The Virginia Glee Club has a long history with the celebration of Founder’s Day, the anniversary of the birth of Thomas Jefferson, founder of the University of Virginia. While the Glee Club does not dress up in purple robes for dawn rituals (at least, not that we’re aware of), the group has been associated with the holiday for decades, and some of the Club’s most significant moments date to Founder’s Day celebrations. A few examples are below.

1943: The Testament of Freedom

Concert program from the 1943 premiere of Randall Thompson's Testament of Freedom
Concert program from the 1943 premiere of Randall Thompson’s Testament of Freedom

The 1943 Founder’s Day concert was one of the Glee Club’s earliest Founder’s Day triumphs.

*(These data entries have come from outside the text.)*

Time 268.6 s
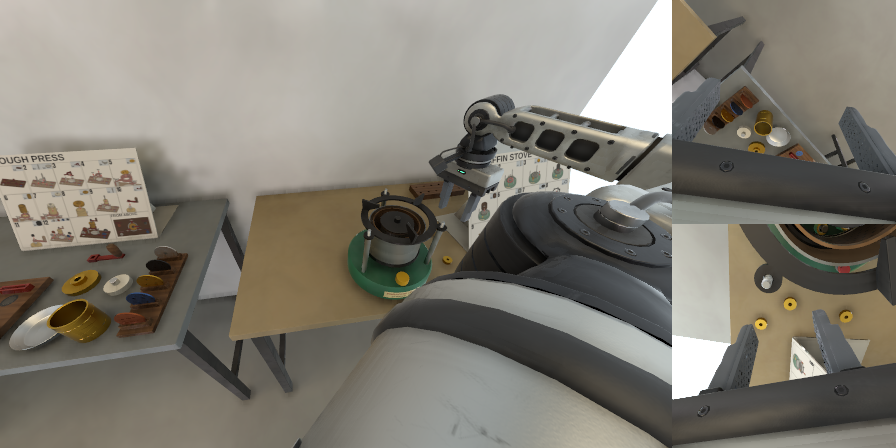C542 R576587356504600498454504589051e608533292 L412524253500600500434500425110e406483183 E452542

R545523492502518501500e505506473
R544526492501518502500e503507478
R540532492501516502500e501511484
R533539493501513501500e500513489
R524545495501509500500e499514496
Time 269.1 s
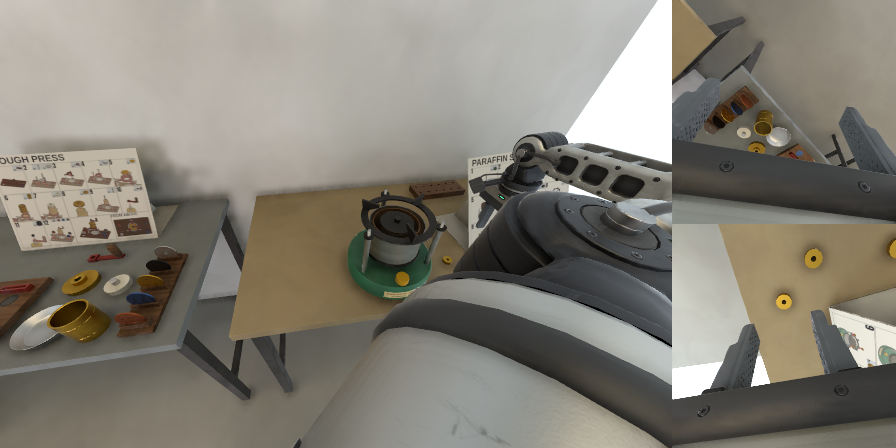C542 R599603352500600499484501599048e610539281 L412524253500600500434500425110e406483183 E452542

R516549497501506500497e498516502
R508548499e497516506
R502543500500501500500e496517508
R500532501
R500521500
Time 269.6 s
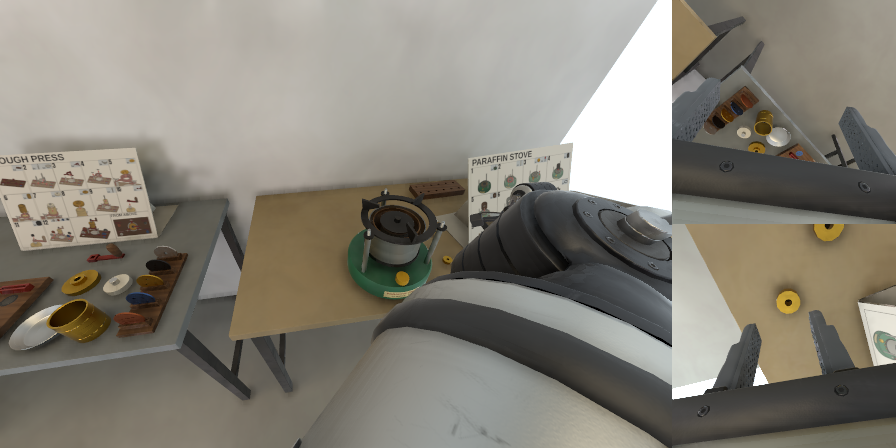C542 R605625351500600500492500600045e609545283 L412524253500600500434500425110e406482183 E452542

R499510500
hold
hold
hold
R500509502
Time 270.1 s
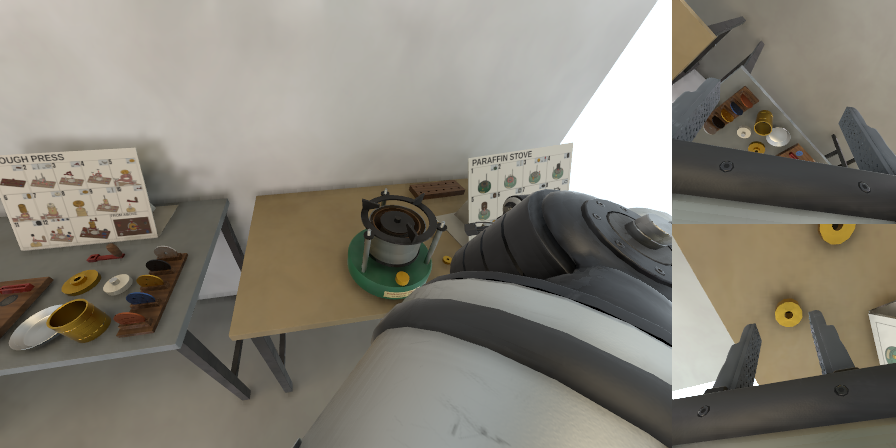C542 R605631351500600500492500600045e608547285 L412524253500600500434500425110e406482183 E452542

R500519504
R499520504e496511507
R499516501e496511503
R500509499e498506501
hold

The Club’s 1930s impresario, Harry Rogers Pratt, had resigned as director in 1942 to contribute to the war effort, and Randall Thompson, the head of the music department, had stepped in. He also brought along one of his young professors, Stephen Tuttle, who would become the permanent director of the Glee Club in 1943. Thompson was approached by the president of the University, John Lloyd Newcomb, to write a work for the celebration of Jefferson’s birthday. He responded with The Testament of Freedom, which set passages of Jefferson’s writing to music for men’s chorus and orchestra, and dedicated it to the Virginia Glee Club.

The first performance was recorded by CBS for nationwide broadcast, since the work’s text provided an uplifting message of patriotism and resolve, and it was subsequently transmitted over shortwave to Allied servicemen stationed in Europe.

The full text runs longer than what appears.